Ein "echter" Geheimtipp da sich in diese Straße kaum Touristen verlaufen.

In North Miami Beach in den Bal Harbor Shops kann man sehen wo die Reichen einkaufen. War zwar selber länger nicht mehr da, weiss aber noch das man von Dach der Parkgarage einen schönen Ausblick über Surfside und Bal Harbor hat. In den Schaufenstern von Chanel, Bulgari, Tiffany, Hermes, Armani, Gucci, Versace und Co. hängt meist nur 1 Teil und der Preis steht natürlich nicht dran.
Hier nix shopping - only looking - evtl. Kaffee drinking (gilt jedenfalls für mich).
Wenn Brezelwoman dann eine Stretch-Limo sieht vermutet sie immer gleich einen Megastar a la Madonna im inneren. Das die in den Bal Harbor Shops einkaufen könnte, steht ja auch außer Frage. Oder die will sich die Haare machen lassen, denn gibt es hier einen Promifriseur der sogar schon dem kalifornischen Schwarzenegger-Terminator die Haare geföhnt hat.

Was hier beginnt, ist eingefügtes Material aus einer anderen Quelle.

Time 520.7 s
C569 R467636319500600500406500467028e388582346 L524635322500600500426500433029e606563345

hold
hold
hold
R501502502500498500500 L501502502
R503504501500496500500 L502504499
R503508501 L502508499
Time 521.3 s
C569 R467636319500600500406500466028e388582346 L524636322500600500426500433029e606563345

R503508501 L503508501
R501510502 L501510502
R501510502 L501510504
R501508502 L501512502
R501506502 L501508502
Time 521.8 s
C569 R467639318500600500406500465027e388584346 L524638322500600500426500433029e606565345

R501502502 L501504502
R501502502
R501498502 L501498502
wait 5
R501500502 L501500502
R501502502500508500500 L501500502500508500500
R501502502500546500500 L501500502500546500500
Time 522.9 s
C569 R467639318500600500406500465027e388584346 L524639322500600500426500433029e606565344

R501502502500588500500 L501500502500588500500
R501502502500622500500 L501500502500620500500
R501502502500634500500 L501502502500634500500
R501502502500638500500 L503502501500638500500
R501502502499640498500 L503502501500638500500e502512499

Die Straße (Collins Avenue = A1A) zwischen South Beach und Bal Harbor, entlang der Hotels und des Strandes, ist schön zu fahren. Im Norden reiht sich ein Hotel an das nächste. Die Strände sehr ruhig und schön zum baden. Zwischen den Hotels und dem Strand in den Dünen, ist ein kilometerlanger Weg zum Joggen oder Radfahren.
Im Süden geht es sehr rummelig zu auf der Collins Ave. und seiner Parallelstraße der Washington Ave.. Halbnackte Latinos, Cabrios mit Supersound, Fast Food, Publix, Hotels, Rollerblader, Art Deco, T-Shirt Buden u.s.w.. Ich cruise abens mal ganz gerne durch das 1/4. Viele Eindrücke stürmen auf einen ein. Eine unvergesliche Stimmung.

Zwischen North Shores und Surfside befindet sich die North Shore State Recreation Area. Dieser Park gilt einer einer der besten in Miami. Der dazu gehörende Strand wurde als bester Miamis auch schon mal ausgezeichnet. Mit einem $ Eintritt ist man dabei. Alle üblichen Einrichtungen sind vorhanden. Spielplätze, öffentliches WC, Duschen, bewachter Strand, Wanderwege durch den Wald und die Dünen usw.. Alles sehr schön und sehr sauber.

Am nächsten Tag ging es schon weiter über den Coral Cove Park bis nach Orlando. Den Park haben wir hier das erste Mal besucht und schätzen gelernt.